A semelhança com a crise na campanha que elegeu Lula é só no calendário, porque o lado externo da economia está agora muito mais bem guarnecido
Alta
forte do dólar em ano de eleições não é inédita no Brasil, mas, nem por isso,
todos estes momentos de nervosismo no mercado financeiro, na proximidade das
urnas, são iguais. O fato de o dólar ter se aproximado dos R$ 4 — só
nominalmente igual a 2002, porque, para se equiparar àquele ano, em termos
reais, o câmbio teria de bater nos R$ 7 —, enquanto o Banco Central operava com
firmeza para reduzir a volatilidade, justificou a iniciativa rara de um
presidente da autoridade monetária, no caso Ilan Goldfajn, convocar entrevista
coletiva para ser claro: “não há qualquer preconceito de usar qualquer
instrumento” para conter um movimento mais forte de alta. Assim foi feito e,
ontem, o dólar fechou o pregão cotado a R$ 3,709, numa queda de 5,5%, a maior
em aproximadamente dez anos.
Como quem
faz a ameaça tem à disposição reservas de US$ 380 bilhões, entende-se que ele
pode ir mesmo além de oferecer contratos de swaps, de venda futura de dólar.
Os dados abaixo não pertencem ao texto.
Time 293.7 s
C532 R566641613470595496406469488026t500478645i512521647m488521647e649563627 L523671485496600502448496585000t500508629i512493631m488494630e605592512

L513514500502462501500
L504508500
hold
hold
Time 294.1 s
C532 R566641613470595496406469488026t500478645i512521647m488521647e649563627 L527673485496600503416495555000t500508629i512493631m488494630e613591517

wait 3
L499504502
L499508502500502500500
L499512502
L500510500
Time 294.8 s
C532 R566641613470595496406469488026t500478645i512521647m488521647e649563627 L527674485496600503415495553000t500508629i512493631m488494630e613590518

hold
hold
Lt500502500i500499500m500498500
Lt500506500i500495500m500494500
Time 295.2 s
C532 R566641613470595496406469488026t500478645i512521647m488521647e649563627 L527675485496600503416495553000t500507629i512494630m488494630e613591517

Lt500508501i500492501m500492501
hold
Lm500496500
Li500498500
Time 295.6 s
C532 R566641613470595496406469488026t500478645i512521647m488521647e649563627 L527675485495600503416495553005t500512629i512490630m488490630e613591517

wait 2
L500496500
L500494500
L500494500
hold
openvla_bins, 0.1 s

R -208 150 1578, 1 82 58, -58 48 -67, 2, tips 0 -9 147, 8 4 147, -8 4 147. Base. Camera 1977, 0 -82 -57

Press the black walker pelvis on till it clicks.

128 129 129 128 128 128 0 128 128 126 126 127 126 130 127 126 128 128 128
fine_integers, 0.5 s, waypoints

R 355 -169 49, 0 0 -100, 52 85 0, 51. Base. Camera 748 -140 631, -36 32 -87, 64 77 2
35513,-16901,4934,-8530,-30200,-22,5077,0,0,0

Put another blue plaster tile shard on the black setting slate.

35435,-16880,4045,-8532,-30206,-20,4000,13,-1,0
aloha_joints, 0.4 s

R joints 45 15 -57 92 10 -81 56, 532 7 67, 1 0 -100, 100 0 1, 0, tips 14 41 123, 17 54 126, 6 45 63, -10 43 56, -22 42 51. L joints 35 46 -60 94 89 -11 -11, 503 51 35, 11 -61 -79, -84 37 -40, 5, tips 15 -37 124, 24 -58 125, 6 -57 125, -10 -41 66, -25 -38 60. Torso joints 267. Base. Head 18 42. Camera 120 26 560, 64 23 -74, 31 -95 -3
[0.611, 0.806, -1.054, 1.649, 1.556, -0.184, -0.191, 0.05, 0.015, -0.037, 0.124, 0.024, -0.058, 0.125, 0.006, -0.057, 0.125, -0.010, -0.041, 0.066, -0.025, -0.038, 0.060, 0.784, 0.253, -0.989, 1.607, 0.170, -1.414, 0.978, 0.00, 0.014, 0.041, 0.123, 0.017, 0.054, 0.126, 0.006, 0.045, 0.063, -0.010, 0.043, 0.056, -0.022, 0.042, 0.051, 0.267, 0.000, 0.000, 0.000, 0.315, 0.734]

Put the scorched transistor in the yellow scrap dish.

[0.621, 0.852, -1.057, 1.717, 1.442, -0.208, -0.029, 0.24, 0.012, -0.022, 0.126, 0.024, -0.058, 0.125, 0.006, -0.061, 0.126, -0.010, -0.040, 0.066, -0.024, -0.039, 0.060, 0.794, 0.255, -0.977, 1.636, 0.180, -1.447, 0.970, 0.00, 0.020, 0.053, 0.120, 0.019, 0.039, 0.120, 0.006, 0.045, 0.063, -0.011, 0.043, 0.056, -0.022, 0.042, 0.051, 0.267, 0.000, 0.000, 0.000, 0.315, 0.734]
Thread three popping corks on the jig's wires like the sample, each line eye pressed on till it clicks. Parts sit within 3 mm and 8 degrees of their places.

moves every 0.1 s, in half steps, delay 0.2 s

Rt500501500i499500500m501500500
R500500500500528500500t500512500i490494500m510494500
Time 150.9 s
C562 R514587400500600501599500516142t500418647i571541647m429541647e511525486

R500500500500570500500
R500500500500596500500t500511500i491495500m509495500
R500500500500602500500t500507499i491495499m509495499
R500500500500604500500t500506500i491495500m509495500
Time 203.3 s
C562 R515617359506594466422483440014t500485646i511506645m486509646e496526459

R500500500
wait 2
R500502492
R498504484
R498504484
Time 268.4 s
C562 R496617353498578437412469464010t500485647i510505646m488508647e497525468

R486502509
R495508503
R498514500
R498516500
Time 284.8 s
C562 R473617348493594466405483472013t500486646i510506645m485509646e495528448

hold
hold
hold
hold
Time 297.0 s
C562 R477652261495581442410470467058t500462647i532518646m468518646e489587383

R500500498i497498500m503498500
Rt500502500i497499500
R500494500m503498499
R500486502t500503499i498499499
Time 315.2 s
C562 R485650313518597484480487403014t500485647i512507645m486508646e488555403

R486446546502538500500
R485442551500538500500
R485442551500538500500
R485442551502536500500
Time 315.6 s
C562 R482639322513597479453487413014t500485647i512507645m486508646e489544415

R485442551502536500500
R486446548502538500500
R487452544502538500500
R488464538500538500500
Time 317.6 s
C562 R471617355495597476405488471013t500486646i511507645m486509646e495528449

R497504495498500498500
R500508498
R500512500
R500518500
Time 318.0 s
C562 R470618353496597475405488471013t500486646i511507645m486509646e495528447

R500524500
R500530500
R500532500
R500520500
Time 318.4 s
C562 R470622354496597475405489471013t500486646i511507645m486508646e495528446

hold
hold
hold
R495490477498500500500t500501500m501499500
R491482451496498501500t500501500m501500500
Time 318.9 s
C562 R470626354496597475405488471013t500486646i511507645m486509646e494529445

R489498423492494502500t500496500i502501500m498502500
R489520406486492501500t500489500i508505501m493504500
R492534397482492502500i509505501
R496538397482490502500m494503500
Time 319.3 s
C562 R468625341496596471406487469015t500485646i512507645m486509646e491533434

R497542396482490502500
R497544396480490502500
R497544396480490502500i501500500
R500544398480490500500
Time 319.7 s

Pelo fato de o Brasil acumular reservas externas equivalentes a 20% do PIB, de
cinco a oito pontos percentuais de PIB além do considerado suficiente pelo
próprio FMI, o país tem mesmo munição para enfrentar quem pretenda especular contra
o real. [pensar que foi a irresponsabilidade do enganador-geral da República, Rodrigo Enganot, que neutralizou, como fonte de crescimento economico, este enorme volume de reservas, e a impunidade daquele enganador causa revolta.]
Esta é
uma diferença fundamental em relação a 2002, quando o crescimento da
candidatura de Lula, com todo seu passado de radicalismo, agitou os mercados, a
ponto de forçá-lo a editar a Carta ao Povo Brasileiro, na tentativa, não de
todo bem-sucedida, de conter a fuga de divisas com a promessa de respeitar os
contratos. Lula venceu, assumiu e praticou no primeiro mandato uma gestão
responsável. O dólar voltou a seu leito.
Agora,
também incertezas eleitorais servem de combustível para enfatizar a tendência,
que é mundial, de elevação do dólar. Mas há o enorme volume de reservas e
praticamente inexiste déficit externo nas contas correntes (aquém de 1% do PIB,
contra os mais de 4% nas crises cambiais do passado), rombo devidamente coberto
pela entrada de investimentos diretos.
Neste
sentido, é uma experiência nova para quem viveu todas as crises externas
nacionais, da década de 70 até agora. Não é preciso bater à porta do FMI, como
faz agora a Argentina, atrás de US$ 50 bilhões; nem subir juros às pressas,
para atrair dinheiro de fora. Claro que
elevação do dólar encarece importações e, por isso, tem algum repique na
inflação. Mas como ela está na faixa dos 3% anuais, abaixo da meta de 4,5%, o
BC tem tempo para avaliar o que fazer com os juros básicos de 6,5%, na próxima
reunião do Copom, daqui a mais de uma semana. Os
candidatos a presidente precisam entender que o mais forte motivo das
oscilações é a conjunção de uma economia em grave e crescente déficit fiscal
com alguns pretendentes ao Planalto que não se definem sobre o problema ou
acenam com velhas e equivocadas ideias.